2018.01 podcast (Epicenter)

Monica Spisar
4 min readDec 4, 2018

My notes on Epicenter podcast: Andrew Trask: OpenMined — A Decentralised Artificial Intelligence Platform

Facilitated private machine learning: train ML models on users’ data without exposing that data or uploading/aggregating that data.

How? A user downloads a model and trains it on their data. The training process yields an update to the model; that update is uploaded as a proposed improvement to the model.

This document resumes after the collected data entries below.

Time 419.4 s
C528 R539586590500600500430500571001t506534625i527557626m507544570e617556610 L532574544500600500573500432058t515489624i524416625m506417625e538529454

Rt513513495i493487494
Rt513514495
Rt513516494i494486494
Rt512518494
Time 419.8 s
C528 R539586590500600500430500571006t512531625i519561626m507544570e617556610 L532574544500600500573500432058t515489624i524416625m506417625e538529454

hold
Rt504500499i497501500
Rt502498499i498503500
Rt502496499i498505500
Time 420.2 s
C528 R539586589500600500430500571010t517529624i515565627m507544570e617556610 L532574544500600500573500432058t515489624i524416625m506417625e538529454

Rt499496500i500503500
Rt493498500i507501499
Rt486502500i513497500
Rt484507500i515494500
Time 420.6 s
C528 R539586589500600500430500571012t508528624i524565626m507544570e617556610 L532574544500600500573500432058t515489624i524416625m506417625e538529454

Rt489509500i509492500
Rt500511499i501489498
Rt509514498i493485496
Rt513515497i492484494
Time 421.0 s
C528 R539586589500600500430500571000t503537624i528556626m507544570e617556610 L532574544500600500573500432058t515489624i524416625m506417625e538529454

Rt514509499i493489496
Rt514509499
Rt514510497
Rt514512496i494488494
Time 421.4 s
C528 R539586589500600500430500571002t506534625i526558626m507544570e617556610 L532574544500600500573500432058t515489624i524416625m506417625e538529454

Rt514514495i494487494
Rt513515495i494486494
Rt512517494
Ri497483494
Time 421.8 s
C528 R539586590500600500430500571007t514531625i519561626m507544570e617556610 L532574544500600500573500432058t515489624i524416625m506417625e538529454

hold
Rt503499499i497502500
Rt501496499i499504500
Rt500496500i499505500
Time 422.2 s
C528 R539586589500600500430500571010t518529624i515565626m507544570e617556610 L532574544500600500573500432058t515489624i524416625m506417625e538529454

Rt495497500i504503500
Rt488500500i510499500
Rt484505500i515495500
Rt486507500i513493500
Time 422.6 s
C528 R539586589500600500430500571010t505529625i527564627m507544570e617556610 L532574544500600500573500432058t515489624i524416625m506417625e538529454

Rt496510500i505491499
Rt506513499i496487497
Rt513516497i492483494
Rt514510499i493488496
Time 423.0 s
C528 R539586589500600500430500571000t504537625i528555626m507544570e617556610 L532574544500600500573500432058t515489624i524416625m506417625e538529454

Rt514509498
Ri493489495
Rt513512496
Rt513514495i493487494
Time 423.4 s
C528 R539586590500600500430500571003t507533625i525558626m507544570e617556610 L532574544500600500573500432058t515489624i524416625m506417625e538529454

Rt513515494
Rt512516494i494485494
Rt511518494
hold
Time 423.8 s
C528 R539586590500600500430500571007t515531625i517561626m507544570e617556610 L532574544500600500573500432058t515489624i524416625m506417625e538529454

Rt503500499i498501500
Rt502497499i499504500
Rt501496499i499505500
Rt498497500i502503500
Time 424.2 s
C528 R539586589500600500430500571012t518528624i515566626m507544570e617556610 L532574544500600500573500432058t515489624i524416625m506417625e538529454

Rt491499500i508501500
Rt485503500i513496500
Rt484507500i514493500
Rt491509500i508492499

The user data is never exposed, aggregated with other data, or transferred beyond the user’s control.

How it works

  • OpenMined offers tools for the user to ‘hide’ their data in a container on their machine
  • User downloads the machine learning model that wants to train on the user’s data (without saving or taking the data off the user’s machine)
  • User allows the model to train on the data that’s behind a security firewall of sorts
  • Model updates based on what it learns from this new dataset
  • Model update uploaded to OpenMined where the model is hosted and managed; model update is selectively incorporated (e.g., if it’s introducing bias or some other undesirable property to the model, the model update is rejected — verify this for accuracy, I’m not certain of the process)
  • User’s data never copied or stored elsewhere, and its only trace on the model is any change that’s ultimately incorporated into the model hosted by OpenMined (ed: can this process be reverse-engineered to reveal anything about the data? otherwise, it’s much like hashing except …?…)

OpenMined: focused on AI security/privacy

  • containerizing AI components and providing boxes and tools/knobs to make training data useful without exposing it
  • the obvious use case is for narrow AI, and that’s the focus
  • regulators present a false tradeoff between innovation and privacy: they don’t seem to know that models can be trained without access to aggregated data (in the sense that it’s collected and stored by an entity which then controls that data — whose security might be breached, potentially exposing the full collection of people’s data to the security hacker)

OpenMined

  • bringing awareness of private machine learning to the broader community
  • building and offering tools for private machine learning
  • goal: make the software/UI as accessible as possible for broad use
  • these tools eradicate the privacy/innovation tradeoff
  • uses blockchain to facilitate AI privacy
  • key differentiator: tools for data that’s not centralized
  • machine learning engineers don’t see the data they’re using — they provide models and receive proposed changes to the model based on training the model locally (to a data owner) on private data which never leaves the data owner’s data storage (wherever and whatever that may be)

What could we be building? (aka things OpenMined hopes to help with)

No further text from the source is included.